Guglielmo Reiss Romoli (Trieste, 12 aprile 1895Milano, 25 aprile 1961) è stato un dirigente d'azienda italiano.

Biografia[modifica | modifica wikitesto]

Nacque a Trieste, all'epoca ancora parte dell'impero austro-ungarico, nel 1895. Il padre Samuele Reiss, di origini ebraico-galiziane, era un commerciante benestante; la madre era invece giuliana.

Si avvicinò all'Irredentismo già negli anni del liceo e a diciannove anni, quasi in concomitanza con l'inizio degli studi in Giurisprudenza all'Università degli Studi di Padova,[2] si iscrisse all'Associazione degli irredentisti triestini.

Durante la prima guerra mondiale, assieme al fratello Giorgio, si sottrasse all'obbligo di leva nell'Esercito asburgico ed entrò volontario nel Regio Esercito, tra file del primo reggimento Granatieri di Sardegna;[2] per l'occasione aggiunse al proprio cognome quello italiano Romoli, che gli rimase anche in seguito. La sua esperienza bellica termina nel 1917, a causa delle gravi ferite riportate alle gambe nelle trincee del Carso.[2] Entrambi furono decorati con medaglia d'argento per il comportamento dimostrato durante la battaglia sul monte Cengio, anche se Giorgio vi trovò la morte.

Nel dopoguerra Reiss Romoli intraprende la carriera bancaria: nel 1919 viene assunto dalla Banca Italiana di Sconto, passa successivamente alla Banca Nazionale di Credito e in seguito alla Direzione generale della Banca Commerciale Italiana. Per conto di quest'ultima si occupa nel 1930-1931 del risanamento finanziario e della riorganizzazione del gruppo chimico Italgas.[2] Nel 1932 venne assunto in qualità di esperto tecnico-finanziario dalla Società Finanziaria Industriale Italiana (Sofindit), che l'anno precedente aveva rilevato le partecipazioni azionarie della Banca Commerciale. Gli viene affidata la riorganizzazione delle società telefoniche controllate dalla Società Idroelettrica Piemontese (SIP).[2]

Il settore telefonico si era sviluppato in Italia in maniera abbastanza confusa e disorganica: all'inizio degli anni venti la maggior parte del servizio nei grandi centri era gestita dallo Stato, mentre coesistevano diverse decine di società private che gestivano in concessione numerose piccole reti. Nel 1925 il Regime fascista aveva riorganizzato il servizio in cinque grandi zone, riprivatizzando però la gestione. Le cinque zone erano state affidate in concessione trentennale alle società Stipel (Piemonte e Lombardia), Telve (Italia Nord-orientale), TIMO (Emilia Romagna, Marche, Abruzzi e Molise); TETI (Liguria, Toscana, Lazio, Sardegna) e SET (Italia meridionale). Le società concessionarie avevano finito ben presto per essere inglobate da alcuni fra i maggiori gruppi finanziari del Paese, fra cui la SIP, che aveva acquisito il controllo delle tre telefoniche centrosettentrionali Stipel, Telve e Timo. Queste società però, come tutto il gruppo SIP, avevano subito gravemente gli effetti della crisi economica internazionale e delle spericolate gestioni finanziarie dei loro amministratori.[2]

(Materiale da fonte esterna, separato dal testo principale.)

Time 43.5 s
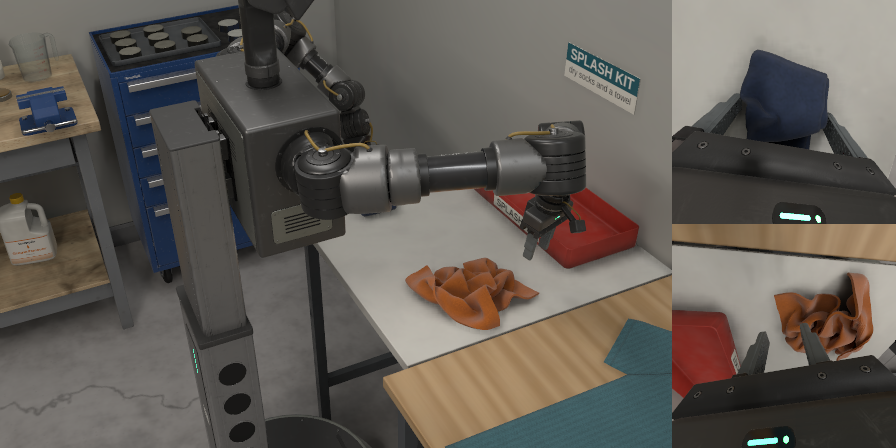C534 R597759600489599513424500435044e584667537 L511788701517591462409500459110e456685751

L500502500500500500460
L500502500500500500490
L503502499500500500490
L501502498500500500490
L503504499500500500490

Il lavoro svolto da Reiss Romoli per conto della Sofindit pone le basi per la prima rilevante operazione di salvataggio e riorganizzazione attuata dall'appena costituito Istituto per la ricostruzione industriale (IRI), incentrata sulla costituzione di una vera e propria finanziaria di settore – la Società torinese esercizi telefonici (STET) – il cui capitale viene interamente sottoscritto dall'IRI e a cui viene affidato il compito di gestire le partecipazioni telefoniche ex SIP.[2] Il prestigio acquisito alla Sofindit vale a Reiss Romoli la nomina nel 1935 a direttore della sede di New York della Banca Commerciale, con il compito principale di riorganizzare le consociate americane della banca. All'entrata in guerra degli Stati Uniti viene internato nella prigione di Ellis Island e riesce a ritornare in Italia soltanto nel maggio del 1942. Costretto alla semiclandestinità a causa delle leggi razziali, Reiss Romoli riesce a tornare alla vita professionale solo dopo la fine della guerra.[2]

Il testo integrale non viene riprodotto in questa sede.